Теперь поздно корить себя за то, что он не может любить Софию, с которой ему спокойно и хорошо.
Марсель не знает, как так вышло. Как случилось, что один-единственный человек стал центром его мира, ведь факт, что любовь в его сердце к Ребекки живет его сердце более двухстах лет. Марсель нашел и потерял свою родственную душу, своего лучшего друга, свою самую большую любовь, самую выстраданную и оттого еще более желанно-болезненную любовь — Ребекку Майклсон.
Марсель закрывает глаза. София задерживает дыхание и ловит каждый его вздох. Просто она понимает, что происходит и почему объятья и поцелуй Марселя не согревают.
Понимает, что если телом он и с ней, то душу давно отдал другой. Душу и сердце Марселя украла Ребекка Майклсоню. Просто, взгляд Вороновой скользит по его чертам, останавливаясь, наверное, впервые дольше обычного. Просто, ребра у нее внутри готовы разойтись в стороны, сломаться, позволяя ему единственное — забрать уже, наконец, кровоточащее сердце из груди, позволив ее сердцу конвульсивно сжиматься в чужих — родных, любимых — ладонях.
На секунду, не дольше, ощутить тепло его кожи в своей руке.
— Марсель, я приняла решение.
— Поверь, сегодня я думаю о другом… Я думаю о нас… Думаю о вкусном ужине, который ты приготовила и я достал обещанное белое вино.
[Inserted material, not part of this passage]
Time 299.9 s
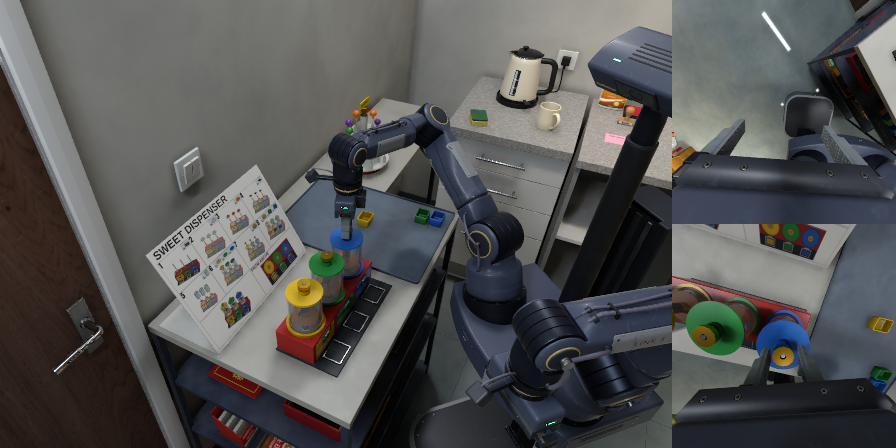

— Ты думаешь о ней… Ребекки. Она в Нью-Йорке и я нашла ее адрес. Ты поедешь и оставишь Новый Орлеан, потому что без нее тебе не нужна корона.
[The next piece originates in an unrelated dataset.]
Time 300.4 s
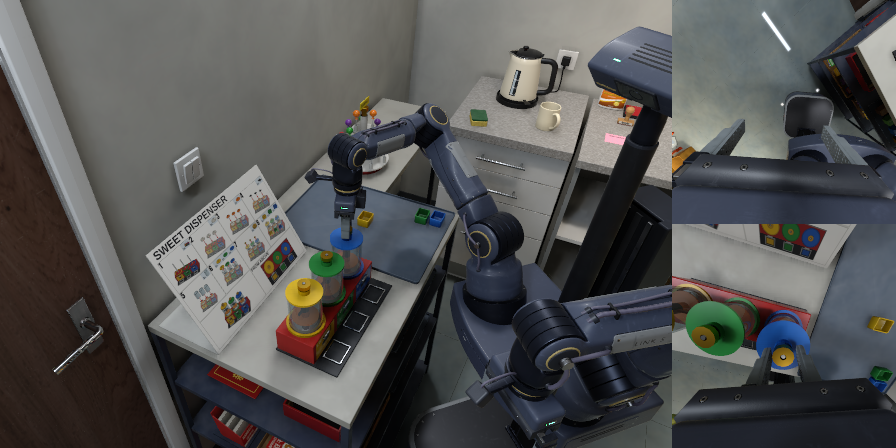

Слова режут слишком — больно, с размаху, глубоко. Выдыхает из легких простую истину, до которой он, великий король Нового Орлеана — Марсель Жерард, был слеп такое долгое время, но эту истину знают и понимаю женщины. Ребекка была права « — Я живу намного дольше тебя, Марселус. Я видела становление и падение королей и знаю одну непреложную истину — не важно, сколь велика твоя империя. Она ничто, если тебе не с кем её разделить. Хочешь Новый Орлеан? Он твой.»